4. Possible reasons for the absence in these sources

There are several plausible explanations consistent with the materials: the sponsor may not have submitted applications to these agencies yet (regulatory pathways and submission choices affect timing and visibility, as noted in reviews of novel approvals) [6] [8]; gelatide might be at a preclinical stage, covered under different regulatory programmes not shown in the returned pages, or listed under a different INN or proprietary name (EMA notes INN listings and Excel summaries include active moieties) [1]. The supplied sources do not confirm any of these scenarios; they only describe the sorts of public records regulators maintain [1] [2].

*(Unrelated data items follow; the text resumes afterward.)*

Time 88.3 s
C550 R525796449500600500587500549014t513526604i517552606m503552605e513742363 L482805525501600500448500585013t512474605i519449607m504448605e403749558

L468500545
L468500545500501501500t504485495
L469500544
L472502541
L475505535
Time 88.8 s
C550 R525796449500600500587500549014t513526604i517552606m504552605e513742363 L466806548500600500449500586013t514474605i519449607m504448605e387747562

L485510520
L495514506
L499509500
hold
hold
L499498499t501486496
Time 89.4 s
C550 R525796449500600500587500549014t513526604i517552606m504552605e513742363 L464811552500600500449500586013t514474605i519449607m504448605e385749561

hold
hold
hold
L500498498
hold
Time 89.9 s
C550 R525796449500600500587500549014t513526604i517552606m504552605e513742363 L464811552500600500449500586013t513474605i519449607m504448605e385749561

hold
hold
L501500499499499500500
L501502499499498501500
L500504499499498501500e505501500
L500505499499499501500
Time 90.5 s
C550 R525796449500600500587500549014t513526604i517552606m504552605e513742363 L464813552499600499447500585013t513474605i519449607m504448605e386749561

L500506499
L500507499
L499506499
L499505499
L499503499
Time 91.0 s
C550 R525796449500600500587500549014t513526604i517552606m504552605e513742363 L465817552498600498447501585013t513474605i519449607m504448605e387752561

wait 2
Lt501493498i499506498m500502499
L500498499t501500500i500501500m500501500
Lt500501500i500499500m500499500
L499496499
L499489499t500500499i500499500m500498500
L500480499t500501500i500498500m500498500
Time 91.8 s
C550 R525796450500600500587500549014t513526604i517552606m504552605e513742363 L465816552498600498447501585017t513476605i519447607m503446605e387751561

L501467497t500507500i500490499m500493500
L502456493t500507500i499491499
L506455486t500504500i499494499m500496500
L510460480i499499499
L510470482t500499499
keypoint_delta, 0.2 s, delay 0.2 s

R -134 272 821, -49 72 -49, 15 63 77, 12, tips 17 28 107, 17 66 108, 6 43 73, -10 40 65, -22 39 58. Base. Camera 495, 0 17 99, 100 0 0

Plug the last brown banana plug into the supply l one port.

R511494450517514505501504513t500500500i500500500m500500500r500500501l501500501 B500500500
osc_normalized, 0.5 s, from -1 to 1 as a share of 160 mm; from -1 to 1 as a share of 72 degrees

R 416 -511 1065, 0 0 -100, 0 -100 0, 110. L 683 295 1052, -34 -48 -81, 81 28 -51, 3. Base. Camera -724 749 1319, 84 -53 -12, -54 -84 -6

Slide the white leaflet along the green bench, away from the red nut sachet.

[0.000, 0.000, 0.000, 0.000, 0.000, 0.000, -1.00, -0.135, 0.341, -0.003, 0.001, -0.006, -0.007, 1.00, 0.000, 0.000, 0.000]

5. Contrasting how agencies handle visible approvals

The supplied literature shows that authorities publish approvals and refusals differently: EMA coordinates centralised assessments and posts CHMP procedures; MHRA operates new recognition routes and may rely on decisions from reference regulators while still making independent judgements; TGA aligns some international guidelines into Australian practice [1] [2] [3]. Reviews of novel drugs from 2023–2025 illustrate that a drug approved by one agency may not be authorised by another, underscoring why a cross‑agency search is necessary [6] [7].

6. Practical next steps to verify gelatide’s regulatory status

To determine whether EMA, MHRA or TGA evaluated gelatide, consult their primary public registers and search tools directly for the name and potential synonyms: EMA’s medicines-under-evaluation database and CHMP outcomes [1] [4]; MHRA’s marketing authorisations and IRP/rolling-review pages [2]; and TGA’s product and guidance pages [3]. The materials you provided do not include a gelatide entry, so targeted searches of those registries or requests to the agencies are the only way to confirm evaluation status beyond the current reporting [1] [2] [3].

Limitations: My conclusions follow only the documents you supplied. If you can provide a link, INN, or sponsor name for gelatide I will re-check those specific sources and the regulators’ official databases. Available sources do not mention gelatide [1] [2] [3] [4].

Want to dive deeper?
What is gelatide and what are its medical uses?
Have the FDA or Health Canada reviewed gelatide and what were their conclusions?
Were there safety or efficacy concerns raised in regulator assessments of gelatide?
Are there published assessment reports or clinical trial data cited by EMA, MHRA, or TGA on gelatide?
How do regulatory decisions on gelatide affect patient access and prescribing in the EU, UK, and Australia?